I especially like the calculation for the amount of energy expected to be used and how much actually existed -Oooops, somethings got to give.
Isn't one issue though that you consider the Earth as a closed system -when in fact it is part of the much bigger sun-Earth energy system? If we start using solar energy in any meaningful way the pie increases.
Also, a parting thought, I did a stint at CERN for a time and was always impressed by how much energy those little particles could hold. A single proton can in theory weigh as much as an apple or an elephant! At those fractions of light speed the passage of time itself shrinks to next to nothing...
Nick.
Solar flows are part of "X". But Y% is very high by the time we upgrade solar energy into the forms a "fast" society demands, so X * Y% in the case of solar gives us not much left over for Z (consumption). We either can improve technology on solar capture, or slow down the whole system so that we need less energy dense infrastructure.
"X * Y% in the case of solar gives us not much left over for Z (consumption)"
Not really. X is so large that the efficiency of capture isn't that important - it's really more of a practical & cost problem, rather than a question of having enough left over. I.E., it's nice to collect enough energy on one's roof to provide for one's needs, so we want efficiency to be high enough to do that. Similarly, higher efficiency reduces costs.

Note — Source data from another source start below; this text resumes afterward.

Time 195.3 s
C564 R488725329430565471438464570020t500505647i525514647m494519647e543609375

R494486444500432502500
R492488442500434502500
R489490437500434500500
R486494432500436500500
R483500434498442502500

Our total solar insolation is around 100,000 terawatts, and our consumption (excluding the heat & light that we always forget, that I discussed in another post...) is the equivalent of about 5 TW. There's plenty of solar power...
I argue higher efficiency increases costs.
Efficiency increases requires more technology.
The technology has to be built (amortize the costs over its life) and maintained. In essence we become the slaves of technology. Technology allows for more people to become slaves to technology! It enables for more people to be fed on 1 acre of land, but those people must maintain the systems which if they breakdown will cause the death of the maintainers. Thus the maintainers are in a panicked state, constantly trying to have fewer people sustaining the machines, which sustain everyone, but only succeeding in causing more growth and more panic!
and fyi, people currently use 12TW, 72TW is easily achievable wind power, and solar insolation is as you say.